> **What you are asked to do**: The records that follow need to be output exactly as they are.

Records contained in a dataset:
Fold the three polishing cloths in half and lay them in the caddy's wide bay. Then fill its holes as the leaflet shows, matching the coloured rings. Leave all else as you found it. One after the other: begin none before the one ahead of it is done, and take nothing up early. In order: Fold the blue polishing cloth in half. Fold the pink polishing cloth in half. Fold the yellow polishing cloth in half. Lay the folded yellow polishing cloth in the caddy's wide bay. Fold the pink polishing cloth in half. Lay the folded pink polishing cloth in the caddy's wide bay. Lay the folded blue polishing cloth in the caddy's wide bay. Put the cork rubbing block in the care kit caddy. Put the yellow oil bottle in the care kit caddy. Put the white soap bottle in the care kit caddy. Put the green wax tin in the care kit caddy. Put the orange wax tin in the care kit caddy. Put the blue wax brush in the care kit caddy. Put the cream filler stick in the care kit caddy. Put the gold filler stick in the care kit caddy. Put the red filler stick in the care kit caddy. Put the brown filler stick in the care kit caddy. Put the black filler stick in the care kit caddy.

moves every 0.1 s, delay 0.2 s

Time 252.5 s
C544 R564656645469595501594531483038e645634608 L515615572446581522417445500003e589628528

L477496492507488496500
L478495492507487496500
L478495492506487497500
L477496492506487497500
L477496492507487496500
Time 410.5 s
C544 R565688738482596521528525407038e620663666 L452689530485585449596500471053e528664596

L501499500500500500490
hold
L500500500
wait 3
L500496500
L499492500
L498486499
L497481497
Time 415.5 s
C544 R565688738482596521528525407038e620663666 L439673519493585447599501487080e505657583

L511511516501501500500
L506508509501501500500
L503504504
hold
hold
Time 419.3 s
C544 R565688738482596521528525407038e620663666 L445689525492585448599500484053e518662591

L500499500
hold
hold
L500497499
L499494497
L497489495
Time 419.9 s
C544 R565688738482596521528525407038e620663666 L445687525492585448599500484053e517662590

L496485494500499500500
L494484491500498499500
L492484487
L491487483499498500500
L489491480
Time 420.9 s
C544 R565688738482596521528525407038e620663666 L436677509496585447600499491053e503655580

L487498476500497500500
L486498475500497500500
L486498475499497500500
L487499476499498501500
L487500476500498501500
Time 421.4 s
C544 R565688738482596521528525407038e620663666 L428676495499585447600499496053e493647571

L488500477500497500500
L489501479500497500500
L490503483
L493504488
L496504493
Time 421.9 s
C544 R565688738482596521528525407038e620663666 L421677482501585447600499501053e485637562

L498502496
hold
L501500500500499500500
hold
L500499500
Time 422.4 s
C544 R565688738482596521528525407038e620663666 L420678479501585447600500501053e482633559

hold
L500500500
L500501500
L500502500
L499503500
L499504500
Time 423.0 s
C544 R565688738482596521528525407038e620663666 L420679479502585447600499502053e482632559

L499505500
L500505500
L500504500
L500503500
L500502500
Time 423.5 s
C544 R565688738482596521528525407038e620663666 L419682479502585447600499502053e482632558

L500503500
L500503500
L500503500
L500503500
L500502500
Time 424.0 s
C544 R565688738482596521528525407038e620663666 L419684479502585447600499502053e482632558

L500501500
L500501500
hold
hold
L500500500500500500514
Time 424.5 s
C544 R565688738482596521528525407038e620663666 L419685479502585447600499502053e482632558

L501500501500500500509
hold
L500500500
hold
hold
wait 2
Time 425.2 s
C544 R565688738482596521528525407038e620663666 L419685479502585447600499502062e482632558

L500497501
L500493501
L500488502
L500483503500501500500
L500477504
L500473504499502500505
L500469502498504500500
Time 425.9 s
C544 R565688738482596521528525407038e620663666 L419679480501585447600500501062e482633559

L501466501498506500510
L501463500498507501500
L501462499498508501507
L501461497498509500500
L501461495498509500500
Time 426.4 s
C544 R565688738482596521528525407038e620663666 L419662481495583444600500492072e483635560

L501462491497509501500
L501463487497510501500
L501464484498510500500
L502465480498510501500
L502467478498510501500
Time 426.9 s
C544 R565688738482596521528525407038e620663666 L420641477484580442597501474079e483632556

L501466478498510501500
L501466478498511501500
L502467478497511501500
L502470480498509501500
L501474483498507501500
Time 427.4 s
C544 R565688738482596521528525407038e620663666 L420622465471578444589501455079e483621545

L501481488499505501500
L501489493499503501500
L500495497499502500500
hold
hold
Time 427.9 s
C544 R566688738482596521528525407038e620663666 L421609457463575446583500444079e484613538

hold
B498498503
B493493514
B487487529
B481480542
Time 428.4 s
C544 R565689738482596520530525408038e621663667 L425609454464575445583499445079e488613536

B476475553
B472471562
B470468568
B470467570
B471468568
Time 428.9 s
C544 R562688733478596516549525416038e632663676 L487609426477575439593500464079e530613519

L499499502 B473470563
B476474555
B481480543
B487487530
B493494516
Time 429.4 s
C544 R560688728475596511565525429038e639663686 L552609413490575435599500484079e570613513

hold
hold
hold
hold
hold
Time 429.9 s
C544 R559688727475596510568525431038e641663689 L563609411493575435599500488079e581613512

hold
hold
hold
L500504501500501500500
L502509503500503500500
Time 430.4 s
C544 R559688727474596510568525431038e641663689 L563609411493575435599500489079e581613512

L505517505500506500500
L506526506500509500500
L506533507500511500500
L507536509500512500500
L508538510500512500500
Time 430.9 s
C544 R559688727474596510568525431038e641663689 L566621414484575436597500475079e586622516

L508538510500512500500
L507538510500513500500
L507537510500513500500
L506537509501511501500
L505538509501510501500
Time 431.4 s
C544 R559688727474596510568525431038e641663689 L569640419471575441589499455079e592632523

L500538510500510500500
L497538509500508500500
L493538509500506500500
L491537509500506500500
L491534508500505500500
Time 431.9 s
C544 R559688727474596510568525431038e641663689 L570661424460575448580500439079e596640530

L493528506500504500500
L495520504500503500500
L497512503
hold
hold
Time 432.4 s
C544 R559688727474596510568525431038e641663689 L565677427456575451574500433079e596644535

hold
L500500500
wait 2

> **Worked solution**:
Fold the three polishing cloths in half and lay them in the caddy's wide bay. Then fill its holes as the leaflet shows, matching the coloured rings. Leave all else as you found it. One after the other: begin none before the one ahead of it is done, and take nothing up early. In order: Fold the blue polishing cloth in half. Fold the pink polishing cloth in half. Fold the yellow polishing cloth in half. Lay the folded yellow polishing cloth in the caddy's wide bay. Fold the pink polishing cloth in half. Lay the folded pink polishing cloth in the caddy's wide bay. Lay the folded blue polishing cloth in the caddy's wide bay. Put the cork rubbing block in the care kit caddy. Put the yellow oil bottle in the care kit caddy. Put the white soap bottle in the care kit caddy. Put the green wax tin in the care kit caddy. Put the orange wax tin in the care kit caddy. Put the blue wax brush in the care kit caddy. Put the cream filler stick in the care kit caddy. Put the gold filler stick in the care kit caddy. Put the red filler stick in the care kit caddy. Put the brown filler stick in the care kit caddy. Put the black filler stick in the care kit caddy.

moves every 0.1 s, delay 0.2 s

Time 252.5 s
C544 R564656645469595501594531483038e645634608 L515615572446581522417445500003e589628528

L477496492507488496500
L478495492507487496500
L478495492506487497500
L477496492506487497500
L477496492507487496500
Time 410.5 s
C544 R565688738482596521528525407038e620663666 L452689530485585449596500471053e528664596

L501499500500500500490
hold
L500500500
wait 3
L500496500
L499492500
L498486499
L497481497
Time 415.5 s
C544 R565688738482596521528525407038e620663666 L439673519493585447599501487080e505657583

L511511516501501500500
L506508509501501500500
L503504504
hold
hold
Time 419.3 s
C544 R565688738482596521528525407038e620663666 L445689525492585448599500484053e518662591

L500499500
hold
hold
L500497499
L499494497
L497489495
Time 419.9 s
C544 R565688738482596521528525407038e620663666 L445687525492585448599500484053e517662590

L496485494500499500500
L494484491500498499500
L492484487
L491487483499498500500
L489491480
Time 420.9 s
C544 R565688738482596521528525407038e620663666 L436677509496585447600499491053e503655580

L487498476500497500500
L486498475500497500500
L486498475499497500500
L487499476499498501500
L487500476500498501500
Time 421.4 s
C544 R565688738482596521528525407038e620663666 L428676495499585447600499496053e493647571

L488500477500497500500
L489501479500497500500
L490503483
L493504488
L496504493
Time 421.9 s
C544 R565688738482596521528525407038e620663666 L421677482501585447600499501053e485637562

L498502496
hold
L501500500500499500500
hold
L500499500
Time 422.4 s
C544 R565688738482596521528525407038e620663666 L420678479501585447600500501053e482633559

hold
L500500500
L500501500
L500502500
L499503500
L499504500
Time 423.0 s
C544 R565688738482596521528525407038e620663666 L420679479502585447600499502053e482632559

L499505500
L500505500
L500504500
L500503500
L500502500
Time 423.5 s
C544 R565688738482596521528525407038e620663666 L419682479502585447600499502053e482632558

L500503500
L500503500
L500503500
L500503500
L500502500
Time 424.0 s
C544 R565688738482596521528525407038e620663666 L419684479502585447600499502053e482632558

L500501500
L500501500
hold
hold
L500500500500500500514
Time 424.5 s
C544 R565688738482596521528525407038e620663666 L419685479502585447600499502053e482632558

L501500501500500500509
hold
L500500500
hold
hold
wait 2
Time 425.2 s
C544 R565688738482596521528525407038e620663666 L419685479502585447600499502062e482632558

L500497501
L500493501
L500488502
L500483503500501500500
L500477504
L500473504499502500505
L500469502498504500500
Time 425.9 s
C544 R565688738482596521528525407038e620663666 L419679480501585447600500501062e482633559

L501466501498506500510
L501463500498507501500
L501462499498508501507
L501461497498509500500
L501461495498509500500
Time 426.4 s
C544 R565688738482596521528525407038e620663666 L419662481495583444600500492072e483635560

L501462491497509501500
L501463487497510501500
L501464484498510500500
L502465480498510501500
L502467478498510501500
Time 426.9 s
C544 R565688738482596521528525407038e620663666 L420641477484580442597501474079e483632556

L501466478498510501500
L501466478498511501500
L502467478497511501500
L502470480498509501500
L501474483498507501500
Time 427.4 s
C544 R565688738482596521528525407038e620663666 L420622465471578444589501455079e483621545

L501481488499505501500
L501489493499503501500
L500495497499502500500
hold
hold
Time 427.9 s
C544 R566688738482596521528525407038e620663666 L421609457463575446583500444079e484613538

hold
B498498503
B493493514
B487487529
B481480542
Time 428.4 s
C544 R565689738482596520530525408038e621663667 L425609454464575445583499445079e488613536

B476475553
B472471562
B470468568
B470467570
B471468568
Time 428.9 s
C544 R562688733478596516549525416038e632663676 L487609426477575439593500464079e530613519

L499499502 B473470563
B476474555
B481480543
B487487530
B493494516
Time 429.4 s
C544 R560688728475596511565525429038e639663686 L552609413490575435599500484079e570613513

hold
hold
hold
hold
hold
Time 429.9 s
C544 R559688727475596510568525431038e641663689 L563609411493575435599500488079e581613512

hold
hold
hold
L500504501500501500500
L502509503500503500500
Time 430.4 s
C544 R559688727474596510568525431038e641663689 L563609411493575435599500489079e581613512

L505517505500506500500
L506526506500509500500
L506533507500511500500
L507536509500512500500
L508538510500512500500
Time 430.9 s
C544 R559688727474596510568525431038e641663689 L566621414484575436597500475079e586622516

L508538510500512500500
L507538510500513500500
L507537510500513500500
L506537509501511501500
L505538509501510501500
Time 431.4 s
C544 R559688727474596510568525431038e641663689 L569640419471575441589499455079e592632523

L500538510500510500500
L497538509500508500500
L493538509500506500500
L491537509500506500500
L491534508500505500500
Time 431.9 s
C544 R559688727474596510568525431038e641663689 L570661424460575448580500439079e596640530

L493528506500504500500
L495520504500503500500
L497512503
hold
hold
Time 432.4 s
C544 R559688727474596510568525431038e641663689 L565677427456575451574500433079e596644535

hold
L500500500
wait 2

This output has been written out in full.